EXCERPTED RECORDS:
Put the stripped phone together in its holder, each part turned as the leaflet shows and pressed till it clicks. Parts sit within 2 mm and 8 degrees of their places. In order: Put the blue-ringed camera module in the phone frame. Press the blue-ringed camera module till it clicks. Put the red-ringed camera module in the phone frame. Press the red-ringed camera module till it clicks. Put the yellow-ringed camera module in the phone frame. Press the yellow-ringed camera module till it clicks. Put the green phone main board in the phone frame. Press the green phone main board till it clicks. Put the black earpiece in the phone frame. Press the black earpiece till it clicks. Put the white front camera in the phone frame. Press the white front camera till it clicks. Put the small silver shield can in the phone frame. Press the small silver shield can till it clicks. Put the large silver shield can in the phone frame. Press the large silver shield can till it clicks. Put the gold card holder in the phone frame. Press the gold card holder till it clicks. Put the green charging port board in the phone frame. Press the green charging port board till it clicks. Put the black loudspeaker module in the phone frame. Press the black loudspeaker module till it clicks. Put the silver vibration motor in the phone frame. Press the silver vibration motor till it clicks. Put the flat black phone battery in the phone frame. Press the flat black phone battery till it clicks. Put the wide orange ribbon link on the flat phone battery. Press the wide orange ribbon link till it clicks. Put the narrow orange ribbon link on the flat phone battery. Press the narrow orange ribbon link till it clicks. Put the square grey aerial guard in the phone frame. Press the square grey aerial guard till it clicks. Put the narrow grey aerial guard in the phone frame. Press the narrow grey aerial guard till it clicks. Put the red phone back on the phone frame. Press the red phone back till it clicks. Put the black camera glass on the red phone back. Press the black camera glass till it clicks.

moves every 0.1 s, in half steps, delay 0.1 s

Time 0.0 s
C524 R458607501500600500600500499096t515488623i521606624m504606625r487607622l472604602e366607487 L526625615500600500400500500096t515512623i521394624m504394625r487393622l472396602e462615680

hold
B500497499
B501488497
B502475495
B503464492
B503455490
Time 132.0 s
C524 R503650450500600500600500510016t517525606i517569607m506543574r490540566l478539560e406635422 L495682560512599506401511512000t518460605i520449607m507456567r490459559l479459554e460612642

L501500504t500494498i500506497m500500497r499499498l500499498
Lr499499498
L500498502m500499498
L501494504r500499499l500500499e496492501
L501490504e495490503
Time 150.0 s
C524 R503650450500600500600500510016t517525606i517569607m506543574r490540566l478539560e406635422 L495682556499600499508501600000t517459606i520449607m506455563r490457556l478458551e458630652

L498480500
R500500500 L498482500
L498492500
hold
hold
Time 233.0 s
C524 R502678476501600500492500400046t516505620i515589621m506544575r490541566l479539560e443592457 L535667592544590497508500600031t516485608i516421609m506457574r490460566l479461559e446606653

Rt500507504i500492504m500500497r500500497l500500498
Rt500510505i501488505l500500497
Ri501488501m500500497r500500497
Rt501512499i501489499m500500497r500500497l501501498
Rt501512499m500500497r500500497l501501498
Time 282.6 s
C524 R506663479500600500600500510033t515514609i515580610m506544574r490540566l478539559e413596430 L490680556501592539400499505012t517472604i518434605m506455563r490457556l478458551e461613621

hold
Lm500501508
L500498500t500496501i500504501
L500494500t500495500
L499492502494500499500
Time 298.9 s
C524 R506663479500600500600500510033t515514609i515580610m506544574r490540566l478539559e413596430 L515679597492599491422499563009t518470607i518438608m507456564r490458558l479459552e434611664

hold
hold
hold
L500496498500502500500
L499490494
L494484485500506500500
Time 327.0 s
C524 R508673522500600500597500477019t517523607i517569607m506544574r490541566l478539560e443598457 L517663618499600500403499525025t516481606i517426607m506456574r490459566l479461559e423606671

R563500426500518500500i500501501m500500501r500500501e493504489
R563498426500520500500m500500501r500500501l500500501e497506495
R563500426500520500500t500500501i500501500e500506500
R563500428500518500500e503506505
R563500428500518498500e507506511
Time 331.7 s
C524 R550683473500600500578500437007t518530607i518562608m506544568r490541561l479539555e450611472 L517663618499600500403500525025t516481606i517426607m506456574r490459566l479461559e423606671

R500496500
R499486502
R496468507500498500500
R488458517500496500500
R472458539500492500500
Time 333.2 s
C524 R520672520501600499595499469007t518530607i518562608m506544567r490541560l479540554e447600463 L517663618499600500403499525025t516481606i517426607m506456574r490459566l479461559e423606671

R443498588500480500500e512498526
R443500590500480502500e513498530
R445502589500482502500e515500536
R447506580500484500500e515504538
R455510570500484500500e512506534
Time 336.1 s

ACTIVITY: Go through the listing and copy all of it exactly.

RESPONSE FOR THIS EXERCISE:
Put the stripped phone together in its holder, each part turned as the leaflet shows and pressed till it clicks. Parts sit within 2 mm and 8 degrees of their places. In order: Put the blue-ringed camera module in the phone frame. Press the blue-ringed camera module till it clicks. Put the red-ringed camera module in the phone frame. Press the red-ringed camera module till it clicks. Put the yellow-ringed camera module in the phone frame. Press the yellow-ringed camera module till it clicks. Put the green phone main board in the phone frame. Press the green phone main board till it clicks. Put the black earpiece in the phone frame. Press the black earpiece till it clicks. Put the white front camera in the phone frame. Press the white front camera till it clicks. Put the small silver shield can in the phone frame. Press the small silver shield can till it clicks. Put the large silver shield can in the phone frame. Press the large silver shield can till it clicks. Put the gold card holder in the phone frame. Press the gold card holder till it clicks. Put the green charging port board in the phone frame. Press the green charging port board till it clicks. Put the black loudspeaker module in the phone frame. Press the black loudspeaker module till it clicks. Put the silver vibration motor in the phone frame. Press the silver vibration motor till it clicks. Put the flat black phone battery in the phone frame. Press the flat black phone battery till it clicks. Put the wide orange ribbon link on the flat phone battery. Press the wide orange ribbon link till it clicks. Put the narrow orange ribbon link on the flat phone battery. Press the narrow orange ribbon link till it clicks. Put the square grey aerial guard in the phone frame. Press the square grey aerial guard till it clicks. Put the narrow grey aerial guard in the phone frame. Press the narrow grey aerial guard till it clicks. Put the red phone back on the phone frame. Press the red phone back till it clicks. Put the black camera glass on the red phone back. Press the black camera glass till it clicks.

moves every 0.1 s, in half steps, delay 0.1 s

Time 0.0 s
C524 R458607501500600500600500499096t515488623i521606624m504606625r487607622l472604602e366607487 L526625615500600500400500500096t515512623i521394624m504394625r487393622l472396602e462615680

hold
B500497499
B501488497
B502475495
B503464492
B503455490
Time 132.0 s
C524 R503650450500600500600500510016t517525606i517569607m506543574r490540566l478539560e406635422 L495682560512599506401511512000t518460605i520449607m507456567r490459559l479459554e460612642

L501500504t500494498i500506497m500500497r499499498l500499498
Lr499499498
L500498502m500499498
L501494504r500499499l500500499e496492501
L501490504e495490503
Time 150.0 s
C524 R503650450500600500600500510016t517525606i517569607m506543574r490540566l478539560e406635422 L495682556499600499508501600000t517459606i520449607m506455563r490457556l478458551e458630652

L498480500
R500500500 L498482500
L498492500
hold
hold
Time 233.0 s
C524 R502678476501600500492500400046t516505620i515589621m506544575r490541566l479539560e443592457 L535667592544590497508500600031t516485608i516421609m506457574r490460566l479461559e446606653

Rt500507504i500492504m500500497r500500497l500500498
Rt500510505i501488505l500500497
Ri501488501m500500497r500500497
Rt501512499i501489499m500500497r500500497l501501498
Rt501512499m500500497r500500497l501501498
Time 282.6 s
C524 R506663479500600500600500510033t515514609i515580610m506544574r490540566l478539559e413596430 L490680556501592539400499505012t517472604i518434605m506455563r490457556l478458551e461613621

hold
Lm500501508
L500498500t500496501i500504501
L500494500t500495500
L499492502494500499500
Time 298.9 s
C524 R506663479500600500600500510033t515514609i515580610m506544574r490540566l478539559e413596430 L515679597492599491422499563009t518470607i518438608m507456564r490458558l479459552e434611664

hold
hold
hold
L500496498500502500500
L499490494
L494484485500506500500
Time 327.0 s
C524 R508673522500600500597500477019t517523607i517569607m506544574r490541566l478539560e443598457 L517663618499600500403499525025t516481606i517426607m506456574r490459566l479461559e423606671

R563500426500518500500i500501501m500500501r500500501e493504489
R563498426500520500500m500500501r500500501l500500501e497506495
R563500426500520500500t500500501i500501500e500506500
R563500428500518500500e503506505
R563500428500518498500e507506511
Time 331.7 s
C524 R550683473500600500578500437007t518530607i518562608m506544568r490541561l479539555e450611472 L517663618499600500403500525025t516481606i517426607m506456574r490459566l479461559e423606671

R500496500
R499486502
R496468507500498500500
R488458517500496500500
R472458539500492500500
Time 333.2 s
C524 R520672520501600499595499469007t518530607i518562608m506544567r490541560l479540554e447600463 L517663618499600500403499525025t516481606i517426607m506456574r490459566l479461559e423606671

R443498588500480500500e512498526
R443500590500480502500e513498530
R445502589500482502500e515500536
R447506580500484500500e515504538
R455510570500484500500e512506534
Time 336.1 s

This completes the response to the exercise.